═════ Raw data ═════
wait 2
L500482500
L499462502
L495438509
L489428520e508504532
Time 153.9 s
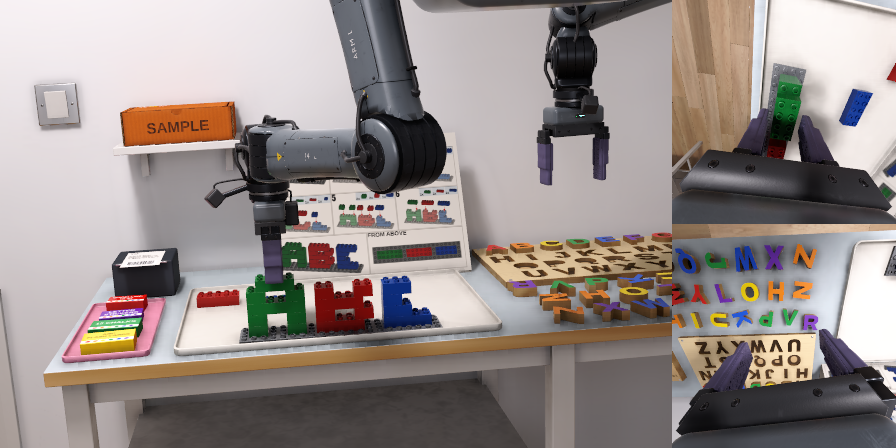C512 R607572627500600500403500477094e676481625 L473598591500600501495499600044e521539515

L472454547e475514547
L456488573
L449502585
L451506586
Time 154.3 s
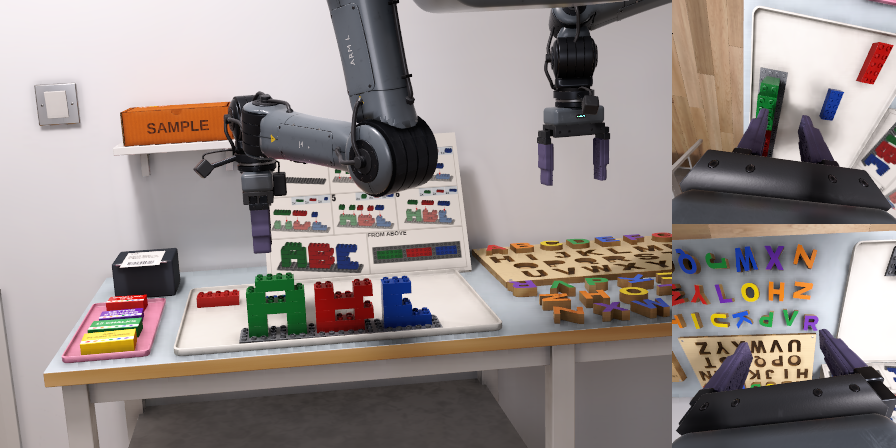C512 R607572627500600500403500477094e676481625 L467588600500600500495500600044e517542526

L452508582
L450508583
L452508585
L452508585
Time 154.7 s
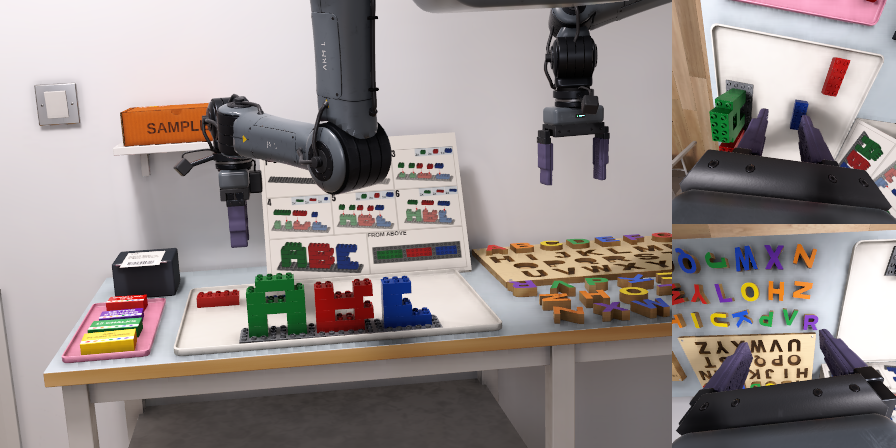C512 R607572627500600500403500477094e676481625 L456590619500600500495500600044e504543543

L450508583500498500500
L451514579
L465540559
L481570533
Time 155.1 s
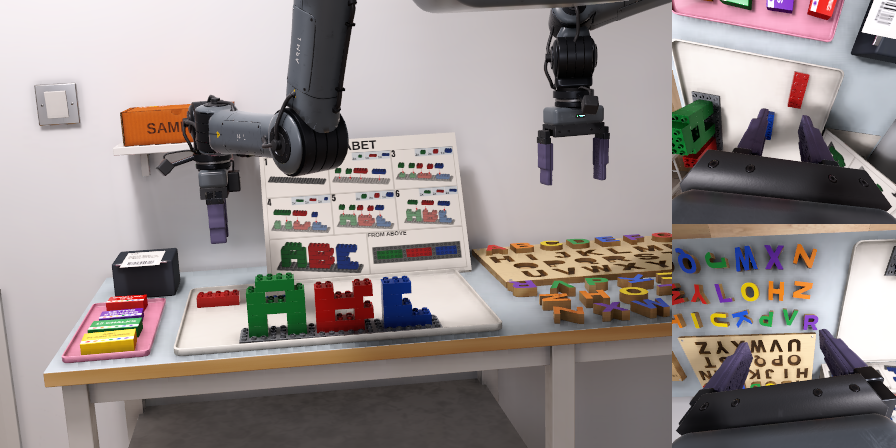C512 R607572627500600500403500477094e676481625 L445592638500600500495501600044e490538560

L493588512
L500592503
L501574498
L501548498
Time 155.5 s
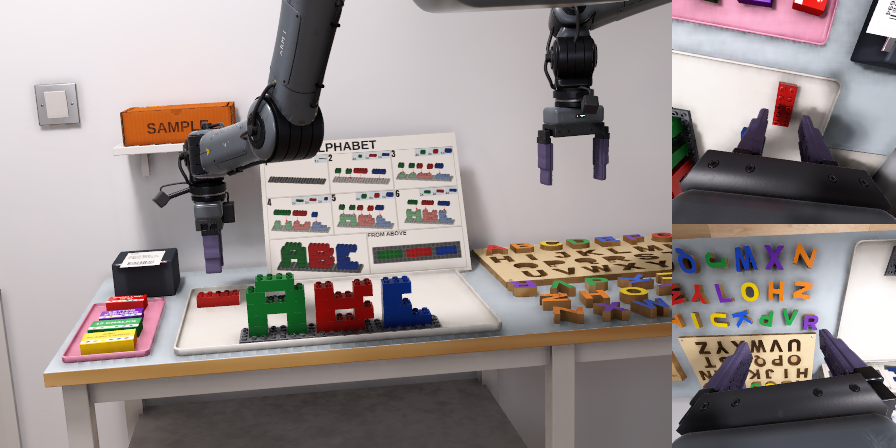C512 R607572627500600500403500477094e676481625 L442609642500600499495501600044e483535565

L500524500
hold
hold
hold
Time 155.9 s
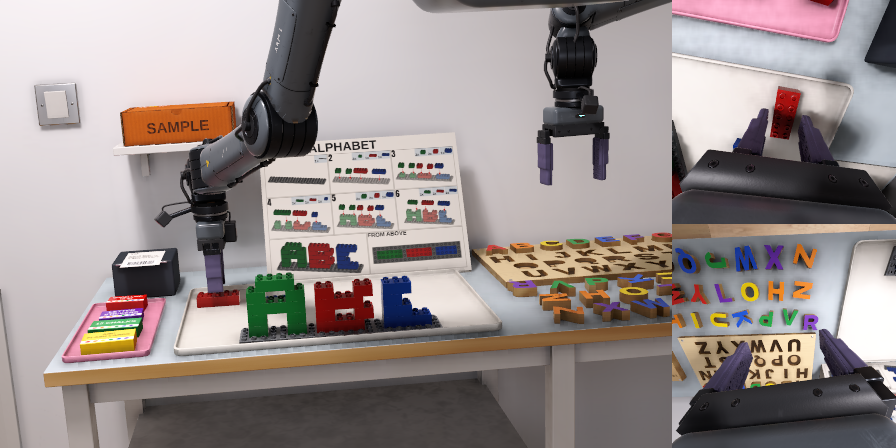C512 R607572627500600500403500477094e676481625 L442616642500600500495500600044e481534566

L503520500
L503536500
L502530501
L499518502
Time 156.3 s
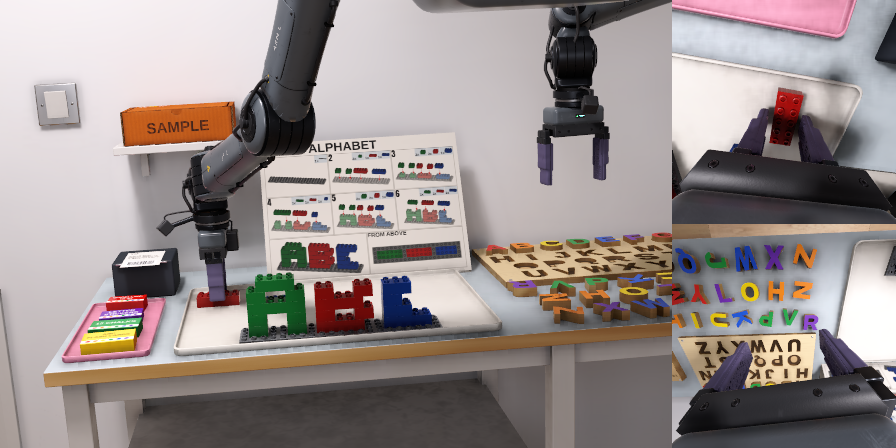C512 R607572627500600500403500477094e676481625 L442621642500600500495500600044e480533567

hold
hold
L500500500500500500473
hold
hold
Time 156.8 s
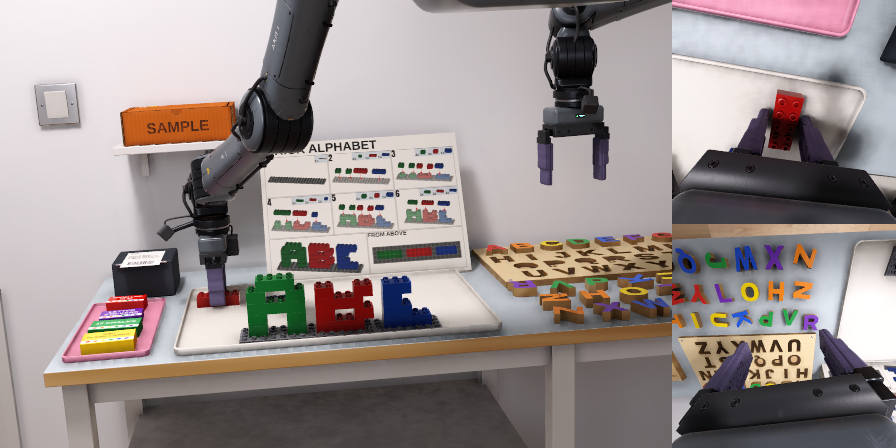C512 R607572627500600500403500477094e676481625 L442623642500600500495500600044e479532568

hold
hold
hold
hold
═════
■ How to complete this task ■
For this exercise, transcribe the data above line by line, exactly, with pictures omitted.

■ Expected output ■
wait 2
L500482500
L499462502
L495438509
L489428520e508504532
Time 153.9 s
C512 R607572627500600500403500477094e676481625 L473598591500600501495499600044e521539515

L472454547e475514547
L456488573
L449502585
L451506586
Time 154.3 s
C512 R607572627500600500403500477094e676481625 L467588600500600500495500600044e517542526

L452508582
L450508583
L452508585
L452508585
Time 154.7 s
C512 R607572627500600500403500477094e676481625 L456590619500600500495500600044e504543543

L450508583500498500500
L451514579
L465540559
L481570533
Time 155.1 s
C512 R607572627500600500403500477094e676481625 L445592638500600500495501600044e490538560

L493588512
L500592503
L501574498
L501548498
Time 155.5 s
C512 R607572627500600500403500477094e676481625 L442609642500600499495501600044e483535565

L500524500
hold
hold
hold
Time 155.9 s
C512 R607572627500600500403500477094e676481625 L442616642500600500495500600044e481534566

L503520500
L503536500
L502530501
L499518502
Time 156.3 s
C512 R607572627500600500403500477094e676481625 L442621642500600500495500600044e480533567

hold
hold
L500500500500500500473
hold
hold
Time 156.8 s
C512 R607572627500600500403500477094e676481625 L442623642500600500495500600044e479532568

hold
hold
hold
hold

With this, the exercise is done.